In diezelfde periode werd ook Jean Dubois opgepakt. Pinter en hij zouden een gelijkaardig gevangentraject afleggen. Pinter werd eerst een aantal maanden in Antwerpen opgesloten, alvorens hij naar het Fort van Breendonk werd afgevoerd. Na de Duitse inval was het Fort ingericht als “doorgangskamp” door de bezetter. Het had al gauw een reputatie verworven als ‘kamp van de sluipende dood’. Pinter verbleef er een maand, van oktober tot november 1942. Pinters tijd in Breendonk was een voorafschaduwing van de dood. In november 1942 werd hij samen met de andere Genkenaren, waaronder Dubois, naar het concentratiekamp in Mauthausen in Oostenrijk gestuurd… Dubois omschreef hem als “een man met een grote mond en een man uit een stuk”. Maar die halsstarrigheid leverde hem regelmatig afranselingen op.
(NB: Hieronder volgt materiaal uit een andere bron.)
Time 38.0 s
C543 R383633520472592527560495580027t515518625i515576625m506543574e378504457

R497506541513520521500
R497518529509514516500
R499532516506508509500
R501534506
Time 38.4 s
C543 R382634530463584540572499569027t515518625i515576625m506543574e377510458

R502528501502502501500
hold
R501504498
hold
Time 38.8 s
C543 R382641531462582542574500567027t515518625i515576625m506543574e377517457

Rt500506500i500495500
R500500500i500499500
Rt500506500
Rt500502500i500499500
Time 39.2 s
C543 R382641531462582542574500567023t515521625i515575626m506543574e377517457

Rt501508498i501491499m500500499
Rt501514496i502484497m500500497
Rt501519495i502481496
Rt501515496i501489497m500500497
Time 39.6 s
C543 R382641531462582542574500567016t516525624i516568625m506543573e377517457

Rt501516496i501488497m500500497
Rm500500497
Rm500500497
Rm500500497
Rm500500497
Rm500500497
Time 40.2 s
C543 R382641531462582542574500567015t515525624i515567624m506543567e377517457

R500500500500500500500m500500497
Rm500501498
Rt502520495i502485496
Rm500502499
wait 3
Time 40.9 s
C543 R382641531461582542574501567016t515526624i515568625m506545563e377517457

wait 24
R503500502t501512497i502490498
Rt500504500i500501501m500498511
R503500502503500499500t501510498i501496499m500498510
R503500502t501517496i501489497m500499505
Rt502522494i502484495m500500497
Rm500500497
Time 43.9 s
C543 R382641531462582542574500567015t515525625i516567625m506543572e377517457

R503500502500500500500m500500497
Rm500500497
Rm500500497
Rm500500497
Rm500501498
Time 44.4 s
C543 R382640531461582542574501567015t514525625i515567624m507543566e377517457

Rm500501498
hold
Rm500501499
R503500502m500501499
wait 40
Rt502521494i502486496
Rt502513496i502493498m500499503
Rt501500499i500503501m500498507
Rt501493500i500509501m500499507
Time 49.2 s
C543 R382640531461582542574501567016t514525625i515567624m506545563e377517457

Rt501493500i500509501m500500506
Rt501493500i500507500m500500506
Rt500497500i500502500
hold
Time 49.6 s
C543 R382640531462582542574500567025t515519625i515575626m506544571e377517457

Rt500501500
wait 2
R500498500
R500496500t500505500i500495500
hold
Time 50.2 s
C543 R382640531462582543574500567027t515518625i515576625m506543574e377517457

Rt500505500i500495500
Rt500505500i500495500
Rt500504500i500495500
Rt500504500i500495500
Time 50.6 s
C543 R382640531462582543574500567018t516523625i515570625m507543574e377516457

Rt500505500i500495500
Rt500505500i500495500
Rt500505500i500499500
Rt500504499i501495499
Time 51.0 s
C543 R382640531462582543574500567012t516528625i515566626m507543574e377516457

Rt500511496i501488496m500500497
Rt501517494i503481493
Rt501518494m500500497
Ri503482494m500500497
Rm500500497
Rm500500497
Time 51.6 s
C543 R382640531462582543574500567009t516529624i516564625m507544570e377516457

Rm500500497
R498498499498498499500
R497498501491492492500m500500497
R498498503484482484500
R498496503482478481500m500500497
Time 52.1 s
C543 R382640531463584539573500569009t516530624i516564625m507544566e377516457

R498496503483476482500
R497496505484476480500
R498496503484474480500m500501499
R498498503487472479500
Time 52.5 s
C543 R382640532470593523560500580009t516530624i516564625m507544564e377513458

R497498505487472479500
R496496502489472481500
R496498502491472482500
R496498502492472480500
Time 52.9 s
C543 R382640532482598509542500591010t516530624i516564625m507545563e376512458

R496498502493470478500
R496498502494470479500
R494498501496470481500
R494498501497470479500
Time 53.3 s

Die eisten onherroepelijk hun tol. Eind november werd Pinter naar het kamp in Gusen gestuurd, enkele kilometers van Mauthausen. Tijdens de tocht kon hij nauwelijks nog op zijn benen staan; twee medegevangenen moesten hem de hele weg lang ondersteunen. Voor de fel verzwakte oud-vedette van Thor eindigde het verhaal. Hij overleed op 3 december 1942. Ook Pinters broer Aloïs stierf in Gusen. Jean Dubois en Pinters oudere broer Adolf zijn twee van de weinige overlevenden van de opgepakte Genkse verzethelden.

Taalman

In de zomer van 1943 arriveerde Mevis in Breendonk. Mevis en Pinter (en Dubois) kruisten elkaar nooit in het Fort, maar sowieso kon hun lot nauwelijks meer van elkaar verschillen. Ze stonden als het ware elk aan een andere kant van de tralies. Mevis kwam in Breendonk terecht als ‘taalman’. Via zijn Duitse connecties was hij voor de Sicherheitsdienst gaan werken als tolk, in Brussel en in Hasselt. Na een aantal verschillende opdrachten werd hij naar het Fort gestuurd. Hij moest er de Duitsers bijstaan tijdens de verhoren. In de praktijk draaiden die telkens weer uit op de meest gruwelijke folteringen. De taalmannen lieten zich daarbij vaak niet onbetuigd. Uit getuigenissen blijkt dat ook Mevis zich verschillende keren te buiten ging aan geweldpleging tegen gevangenen. Mevis zou twee verschillende periodes in Breendonk aan de slag gaan.

Wat Mevis’ deed na zijn tijd in Breendonk, zou altijd in nevelen gehuld blijven. Hij verliet naar eigen zeggen de Sicherheitsdienst en hield zich een tijd bezig met smokkelen. Uiteindelijk sloot hij zich aan bij de Waffen-SS en vertrok hij naar Duitsland. Na de Duitse capitulatie werd hij gearresteerd en overgebracht naar België. Hij werd berecht werd en kreeg in april 1947 de doodstraf. Daartegen ging hij in beroep. Tijdens zijn verdediging claimde hij dat hij tijdens de oorlog de hele tijd lid was geweest van het verzet. In 1949 zou een definitieve uitspraak volgen. Op basis van tal van belastende getuigenissen, veroordeelde de krijgsraad Mevis tot levenslang. In de praktijk kwam hij na een gratieverzoek in 1954 vrij. Hij koos vervolgens voor een leven in de anonimiteit. Al gaf hij in de jaren ’80 wel een interview over zijn oorlogsverleden aan Maurice De Wilde.

Willy Pinter kon niet meer getuigen over zijn eigen oorlogsverhaal. Een deel van zijn relaas kennen we door een getuigenis van Jean Dubois. Maar dat werd grotendeels vergeten. Of genegeerd, zoals dat van vele verzetshelden. Onterecht. Pinter verdient de herinnering. Zeker in Genk. Per slot van rekening brak hij voor Thor Waterschei, later opgegaan in Racing Genk, de poort open naar de Eerste Klasse.